The domestic funds’ net selling increased significantly to QR146.55mn against QR49.31mn the week ended May 27.
The Gulf individuals’ net selling strengthened markedly to QR5.49mn compared to QR1.16mn the previous week.
Qatari individuals turned net sellers to the tune of QR2.11mn against net buyers of QR68.3mn a week ago.
The Arab funds turned net profit takers to the extent of QR0.17mn compared with net sellers of QR0.4mn on May 27.
The foreign individuals’ net buying decreased drastically to QR8.02mn against QR15.01mn the previous week.
The Gulf institutions’ net buying shrank notably to QR8.37mn compared to QR14.7mn a week ago.
However, the foreign funds turned net buyers to the tune of QR126.91mn against net sellers of QR45.94mn on May 27.
The Arab individuals were net buyers to the extent of QR10.56mn compared with net sellers of QR2.14mn the previous week.

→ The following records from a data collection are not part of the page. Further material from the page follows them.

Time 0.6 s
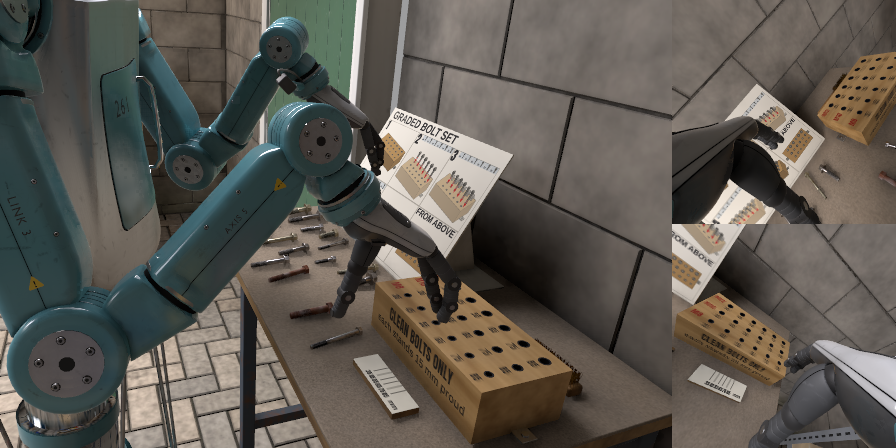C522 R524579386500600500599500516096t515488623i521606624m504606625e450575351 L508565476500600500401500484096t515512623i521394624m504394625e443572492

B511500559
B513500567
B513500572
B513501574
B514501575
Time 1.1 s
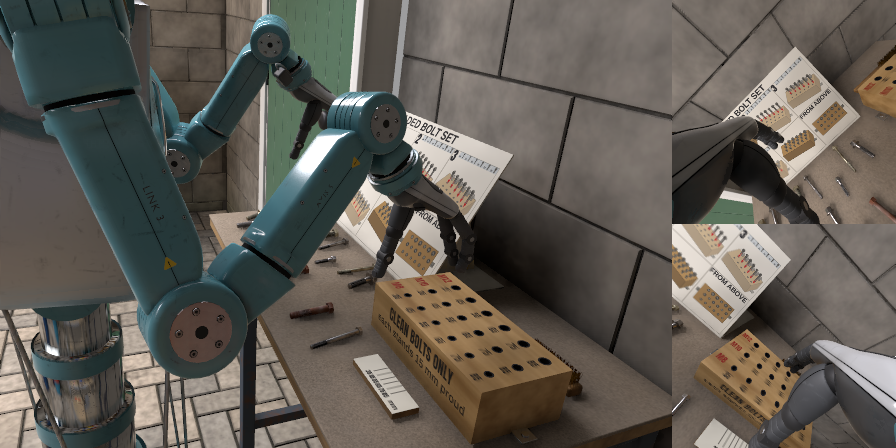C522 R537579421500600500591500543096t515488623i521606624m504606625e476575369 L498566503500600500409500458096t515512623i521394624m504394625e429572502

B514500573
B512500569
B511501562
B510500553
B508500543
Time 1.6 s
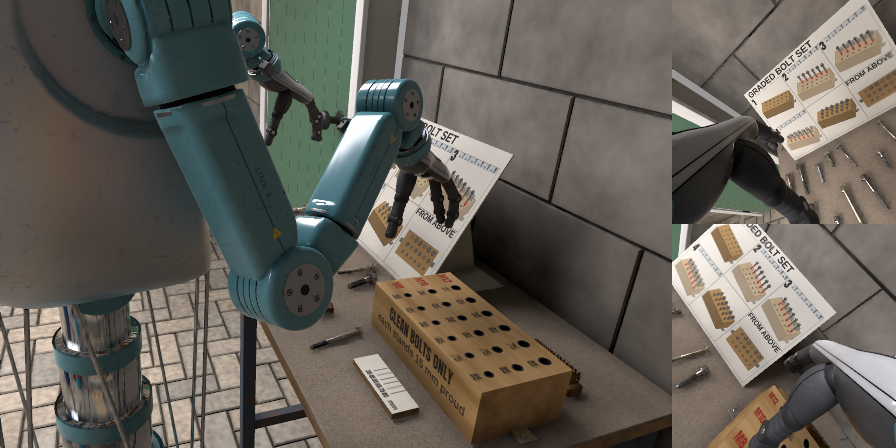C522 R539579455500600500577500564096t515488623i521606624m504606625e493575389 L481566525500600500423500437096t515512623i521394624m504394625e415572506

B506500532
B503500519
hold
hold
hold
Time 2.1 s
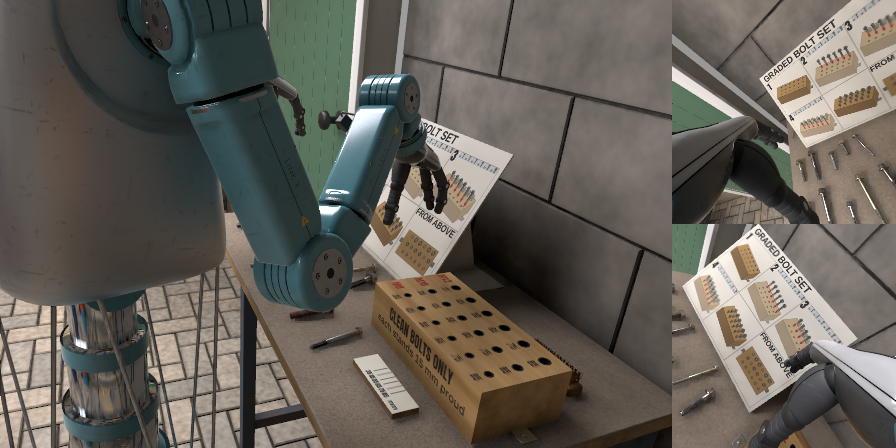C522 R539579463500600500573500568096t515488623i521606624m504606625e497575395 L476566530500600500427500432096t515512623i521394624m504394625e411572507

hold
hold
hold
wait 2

Total trade volume fell 24% to 870.45mn shares, value by 31% to QR2.11bn and transactions by 13% to 48,214.
The transport sector’s trade volume plummeted 51% to 11.73mn equities, value by 50% to QR44.11mn and deals by 19% to 1,677.
The consumer goods and services sector reported 49% plunge in trade volume to 167.08mn stocks, value by 43% to QR271.2mn and transactions by 35% to 5,928.
The insurance’s sector’s trade volume tanked 34% to 10.93mn shares, value by 34% to QR35.55mn and deals by 19% to 1,111.
The market witnessed 17% shrinkage in the industrials sector’s trade volume to 328.95mn equities, 39% in value to QR659.85mn and 25% in transactions to 13,671.
The banks and financial services sector’s trade volume shrank 17% to 182.32mn stocks, value by 27% to QR756.93mn and deals by 2% to 16,592.
There was a 13% contraction in the telecom sector’s trade volume to 29.78mn shares but on 17% jump in value to QR126.55mn and 48% in transactions to 4,627.
However, the real estate sector’s trade volume was up 3% to 139.66mn equities and value by 2% to QR217.54mn; whereas deals eased 1% to 4,608.